Had he been sampling our client’s whiskey again? “Finally, the back stabbers, the Judases. They’re everywhere in this business. I’m not one. They sneak a peek at your ideas when you’re in the shitter, then rework them just a tad and present them as their own. They casually tell the creative director that you haven’t been in the office much lately because of your coke habit, and so on.” Abrupt silence.

“Is that it, it seemed like you had more in you?”

“No, that’s it.”

We sat and stared at Kirk’s framed album cover from the movie Shaft. I lifted one leg off the chair, farted, and said, “Can you dig it?” Kirk finally smiled again.

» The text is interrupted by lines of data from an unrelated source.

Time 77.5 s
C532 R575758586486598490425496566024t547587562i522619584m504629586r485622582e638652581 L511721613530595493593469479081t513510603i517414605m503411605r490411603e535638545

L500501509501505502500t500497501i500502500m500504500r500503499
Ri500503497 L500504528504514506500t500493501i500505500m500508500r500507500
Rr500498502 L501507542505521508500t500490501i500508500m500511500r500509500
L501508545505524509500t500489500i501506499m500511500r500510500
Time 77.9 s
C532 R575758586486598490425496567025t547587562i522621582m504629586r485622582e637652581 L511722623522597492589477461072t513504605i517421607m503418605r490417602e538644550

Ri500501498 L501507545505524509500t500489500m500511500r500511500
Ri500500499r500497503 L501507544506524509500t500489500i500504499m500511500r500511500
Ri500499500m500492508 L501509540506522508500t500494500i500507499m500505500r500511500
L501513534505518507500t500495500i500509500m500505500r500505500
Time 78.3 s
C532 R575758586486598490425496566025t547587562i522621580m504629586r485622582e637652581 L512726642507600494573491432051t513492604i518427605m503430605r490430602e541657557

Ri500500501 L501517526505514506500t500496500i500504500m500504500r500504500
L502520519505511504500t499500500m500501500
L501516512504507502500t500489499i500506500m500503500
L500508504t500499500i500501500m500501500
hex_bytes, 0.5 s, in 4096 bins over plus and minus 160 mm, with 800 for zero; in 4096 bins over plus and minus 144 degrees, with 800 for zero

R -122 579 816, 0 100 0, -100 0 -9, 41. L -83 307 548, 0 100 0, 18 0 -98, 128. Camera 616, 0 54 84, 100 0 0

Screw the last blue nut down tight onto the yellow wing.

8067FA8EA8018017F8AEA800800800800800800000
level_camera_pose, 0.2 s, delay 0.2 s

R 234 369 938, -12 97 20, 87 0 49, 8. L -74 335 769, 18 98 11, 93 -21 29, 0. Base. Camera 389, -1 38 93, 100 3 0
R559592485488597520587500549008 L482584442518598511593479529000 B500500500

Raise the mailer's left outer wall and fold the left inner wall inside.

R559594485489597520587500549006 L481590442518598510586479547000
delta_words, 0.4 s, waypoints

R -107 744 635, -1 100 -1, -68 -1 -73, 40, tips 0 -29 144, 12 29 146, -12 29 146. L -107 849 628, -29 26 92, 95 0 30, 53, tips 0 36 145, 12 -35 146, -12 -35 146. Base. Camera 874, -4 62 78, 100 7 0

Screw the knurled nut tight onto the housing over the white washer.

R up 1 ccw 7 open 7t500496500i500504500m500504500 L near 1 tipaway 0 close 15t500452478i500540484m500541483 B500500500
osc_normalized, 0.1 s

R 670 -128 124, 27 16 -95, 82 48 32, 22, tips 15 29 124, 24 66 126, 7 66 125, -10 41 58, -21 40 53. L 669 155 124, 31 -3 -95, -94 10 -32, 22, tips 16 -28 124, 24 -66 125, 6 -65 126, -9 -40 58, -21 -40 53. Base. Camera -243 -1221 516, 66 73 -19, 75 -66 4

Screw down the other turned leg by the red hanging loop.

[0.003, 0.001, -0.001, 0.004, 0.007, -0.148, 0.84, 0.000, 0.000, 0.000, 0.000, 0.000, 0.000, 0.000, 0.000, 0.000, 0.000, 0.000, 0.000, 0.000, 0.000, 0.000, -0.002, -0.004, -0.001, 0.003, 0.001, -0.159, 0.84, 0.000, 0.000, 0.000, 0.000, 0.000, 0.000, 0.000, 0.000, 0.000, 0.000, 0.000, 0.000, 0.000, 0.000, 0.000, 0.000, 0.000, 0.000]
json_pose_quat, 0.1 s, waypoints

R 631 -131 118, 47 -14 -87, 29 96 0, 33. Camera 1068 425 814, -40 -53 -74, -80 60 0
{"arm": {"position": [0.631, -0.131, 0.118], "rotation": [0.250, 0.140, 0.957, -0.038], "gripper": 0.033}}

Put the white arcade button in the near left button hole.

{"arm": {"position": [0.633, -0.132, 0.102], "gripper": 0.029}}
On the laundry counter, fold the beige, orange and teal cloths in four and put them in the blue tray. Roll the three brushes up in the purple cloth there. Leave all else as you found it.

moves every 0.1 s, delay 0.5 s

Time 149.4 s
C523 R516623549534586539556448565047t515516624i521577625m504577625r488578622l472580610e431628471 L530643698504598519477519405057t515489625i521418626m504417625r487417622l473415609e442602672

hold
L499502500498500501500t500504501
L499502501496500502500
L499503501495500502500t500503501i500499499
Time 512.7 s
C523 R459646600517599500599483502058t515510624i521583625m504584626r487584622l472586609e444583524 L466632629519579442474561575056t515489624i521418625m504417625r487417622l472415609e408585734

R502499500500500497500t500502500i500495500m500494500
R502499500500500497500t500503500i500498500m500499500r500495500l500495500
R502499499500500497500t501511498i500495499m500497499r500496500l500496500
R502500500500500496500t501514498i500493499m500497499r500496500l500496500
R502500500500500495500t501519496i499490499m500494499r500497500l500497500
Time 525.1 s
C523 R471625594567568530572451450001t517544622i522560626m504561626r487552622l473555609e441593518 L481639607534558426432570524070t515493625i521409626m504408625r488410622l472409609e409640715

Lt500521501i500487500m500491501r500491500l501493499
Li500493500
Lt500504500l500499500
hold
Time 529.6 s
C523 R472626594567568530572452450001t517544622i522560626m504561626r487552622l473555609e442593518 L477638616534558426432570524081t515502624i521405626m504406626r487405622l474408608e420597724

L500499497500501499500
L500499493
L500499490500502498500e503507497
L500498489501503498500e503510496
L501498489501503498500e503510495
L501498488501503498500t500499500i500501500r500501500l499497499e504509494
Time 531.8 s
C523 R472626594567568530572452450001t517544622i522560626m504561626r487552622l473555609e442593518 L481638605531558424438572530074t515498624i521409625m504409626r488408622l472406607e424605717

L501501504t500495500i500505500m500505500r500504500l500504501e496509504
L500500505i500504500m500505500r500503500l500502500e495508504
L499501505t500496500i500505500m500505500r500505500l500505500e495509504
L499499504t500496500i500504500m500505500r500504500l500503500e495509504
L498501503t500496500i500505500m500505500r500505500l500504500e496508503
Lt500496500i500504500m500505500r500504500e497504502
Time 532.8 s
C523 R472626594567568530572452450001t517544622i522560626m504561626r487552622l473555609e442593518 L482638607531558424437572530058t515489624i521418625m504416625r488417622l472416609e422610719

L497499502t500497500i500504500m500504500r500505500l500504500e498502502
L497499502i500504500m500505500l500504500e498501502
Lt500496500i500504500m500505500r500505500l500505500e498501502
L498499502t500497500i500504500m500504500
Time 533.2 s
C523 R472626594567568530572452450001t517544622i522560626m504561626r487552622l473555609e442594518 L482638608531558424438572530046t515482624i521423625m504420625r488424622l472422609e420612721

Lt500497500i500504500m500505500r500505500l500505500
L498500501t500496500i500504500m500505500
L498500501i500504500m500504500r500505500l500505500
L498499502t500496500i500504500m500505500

He grabbed a big peace of foam core poster-board, about two feet by two feet. Then, with a big, red permanent marker wrote CRANBERRIES -- SOUL VODKA. “See, it’s red. Red cranberries equal love. Get it? Shaft would love it. We’ll have Shaft come running out of the forest, dive into a cranberry pond, and come up with a bottle of Vodka.”

I said, “I think we need a break.”

“You’re right. Have you ever been to the roof?” He didn’t give me time to answer. He grabbed the foam core board and jumped up. “Let’s go.”

We took the elevator to the 15th floor, as high as it would go. Then, to a gray metal door labeled “Roof Access.”

Kirk said, “I think they need some ad guys to write something catchier. Maybe ‘Stairway to Heaven?”

I shuddered and thought, “It’s a good thing I’m the writer in the partnership.”

We went through the door, and up two flights of metal stairs and out another much heavier door, onto the roof. It wasn’t raining anymore, but the wind gusts blew my bangs into my face and an errant gum wrapper or two over my loafers. A few puddles dotted the uneven, gravelly surface. We could see the dark clouds rolling over the hills to the west, the gray Willamette River to the east, and illuminated steel and glass in every direction. “Maybe they’re shooting a porno over there?” I pointed to a building directly across from us. We could see bright lights shining on models.

Kirk rolled his head on his neck like he was warming up for our one-on-one rooftop basketball game. “Sometimes I come up here to think, and spit on people on the street.”

He looked at me, stuck out his tongue, smiled a toothy grin, and ran full speed toward the edge. He stopped running about six feet from the edge, then slid through a couple of puddles to a stop, his toes ramming the knee-high ledge. I gasped. “My God, don’t do that, you could have flown right off.”

He stuck his tongue out again, jiggled his hips to an unknown beat, held his Soul Vodka sign above his head and jumped onto the ledge. I tried to yell, but nothing came out. He held the sign even higher over his head, turned to face the street below and yelled, “Soul Vodka — Dig It!” My body tensed and I took a few steps toward him. Just then, a few big drops of rain hit my face and an angry gust of wind hit us. His sign became a sail, and pushed him forward. He spun around, threw the board on the roof, and screamed like an actor in a bad horror flick. He reached out, grasping at air, then fell back.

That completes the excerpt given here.